Melansir dari Metrotvnews.com, Gillian Harkins dari University of Washington dalam buku The International Encyclopedia of Human Sexuality (2015) mendefinisikan inses sebagai hubungan seksual, erotis, atau perkawinan antar anggota dalam satu kelompok kekerabatan (kinship group).
Larangan terhadap inses bukan hanya datang dari ajaran agama, tetapi juga dari norma sosial, budaya, hingga hukum positif. Karena ia melanggar nilai-nilai moral yang fundamental dalam masyarakat.

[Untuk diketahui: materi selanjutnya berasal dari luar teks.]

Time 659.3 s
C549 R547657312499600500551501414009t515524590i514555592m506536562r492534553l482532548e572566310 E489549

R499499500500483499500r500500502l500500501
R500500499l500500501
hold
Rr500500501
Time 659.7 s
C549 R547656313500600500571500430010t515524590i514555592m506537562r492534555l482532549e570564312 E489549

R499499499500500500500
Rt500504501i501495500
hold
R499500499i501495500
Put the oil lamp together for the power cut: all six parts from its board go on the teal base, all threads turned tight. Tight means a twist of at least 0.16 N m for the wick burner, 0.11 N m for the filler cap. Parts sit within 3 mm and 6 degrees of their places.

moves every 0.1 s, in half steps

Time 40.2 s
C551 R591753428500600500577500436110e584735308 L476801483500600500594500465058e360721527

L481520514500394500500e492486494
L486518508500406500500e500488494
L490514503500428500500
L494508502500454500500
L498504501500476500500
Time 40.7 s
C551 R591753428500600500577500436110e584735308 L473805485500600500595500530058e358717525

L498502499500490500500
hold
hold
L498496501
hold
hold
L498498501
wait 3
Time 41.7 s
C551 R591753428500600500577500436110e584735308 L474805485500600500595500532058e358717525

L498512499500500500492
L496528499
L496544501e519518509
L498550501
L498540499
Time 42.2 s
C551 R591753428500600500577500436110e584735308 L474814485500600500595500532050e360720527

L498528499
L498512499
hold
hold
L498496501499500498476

Dalam ajaran Islam, pernikahan atau hubungan seksual sesama mahram dilarang keras dan digolongkan sebagai perzinahan.
Achmad Subakti dalam tulisannya di jombang.nu.or.id menyebutkan bahwa di antara berbagai bentuk zina, inses merupakan perilaku dengan dosa terbesar. Para ulama pun secara serentak dan sepakat mengharamkan praktik ini.

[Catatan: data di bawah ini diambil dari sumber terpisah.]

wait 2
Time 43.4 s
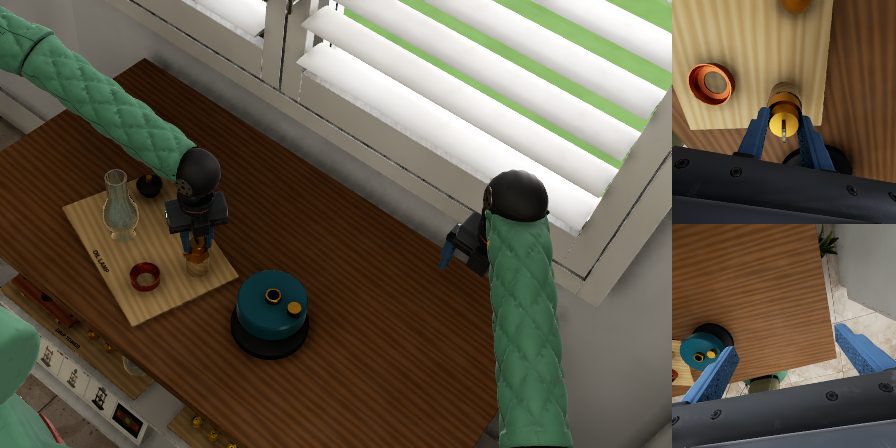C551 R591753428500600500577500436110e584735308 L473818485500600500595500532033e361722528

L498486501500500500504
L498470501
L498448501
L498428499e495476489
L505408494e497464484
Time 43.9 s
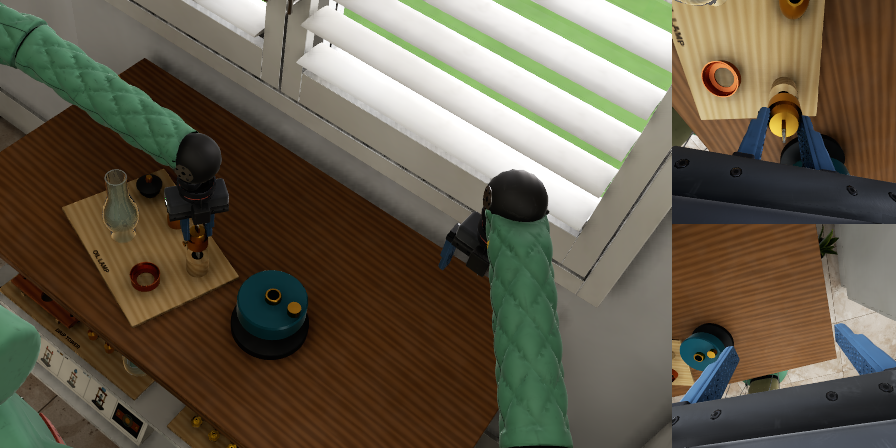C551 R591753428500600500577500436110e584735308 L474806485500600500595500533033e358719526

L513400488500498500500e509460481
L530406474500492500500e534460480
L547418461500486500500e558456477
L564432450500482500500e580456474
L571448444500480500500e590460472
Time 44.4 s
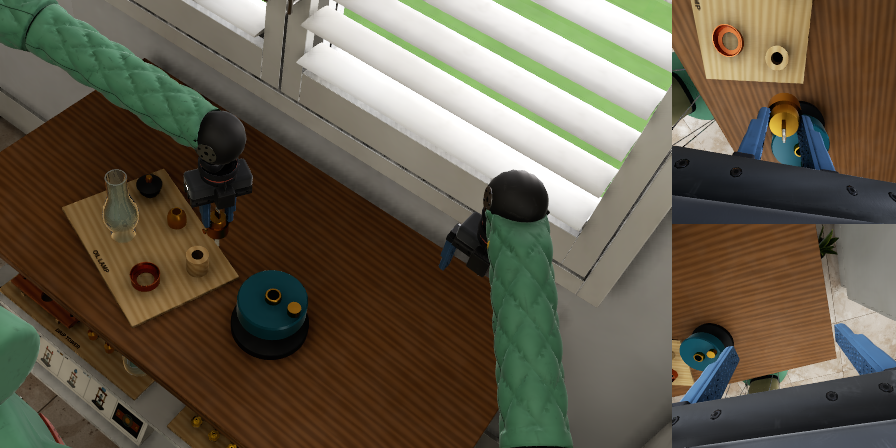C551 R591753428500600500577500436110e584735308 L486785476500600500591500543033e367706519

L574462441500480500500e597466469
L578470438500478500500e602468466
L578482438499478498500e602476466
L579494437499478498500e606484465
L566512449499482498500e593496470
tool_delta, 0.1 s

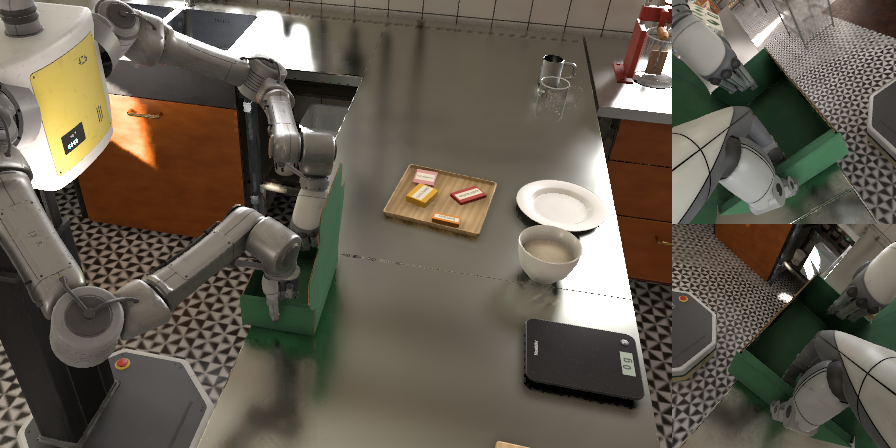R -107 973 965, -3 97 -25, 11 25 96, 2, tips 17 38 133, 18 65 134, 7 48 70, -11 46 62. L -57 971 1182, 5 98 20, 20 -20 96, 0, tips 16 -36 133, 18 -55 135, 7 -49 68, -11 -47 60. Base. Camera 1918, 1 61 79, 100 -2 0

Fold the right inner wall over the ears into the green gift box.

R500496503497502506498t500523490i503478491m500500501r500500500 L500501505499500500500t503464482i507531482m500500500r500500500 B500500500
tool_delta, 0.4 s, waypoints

Secara hukum positif Indonesia, larangan inses diatur dalam Pasal 8 Undang-Undang Perkawinan Nomor 1 Tahun 1974. Pasal ini secara gamblang menyatakan larangan pernikahan bagi pasangan yang memiliki hubungan darah dalam garis keturunan lurus ke bawah atau ke atas, saudara sekandung, sepupu, mertua, menantu, hingga saudara persusuan.
Bahaya Inses Bagi Kesehatan dan Kehidupan Anak
Dari perspektif kesehatan, inses menimbulkan banyak bahaya dan kemudaratan. Melansir dari laman Halodoc, inses dapat menyebabkan kelainan genetik pada keturunan, risiko tinggi cacat lahir, sistem imun yang lemah, hingga risiko kematian.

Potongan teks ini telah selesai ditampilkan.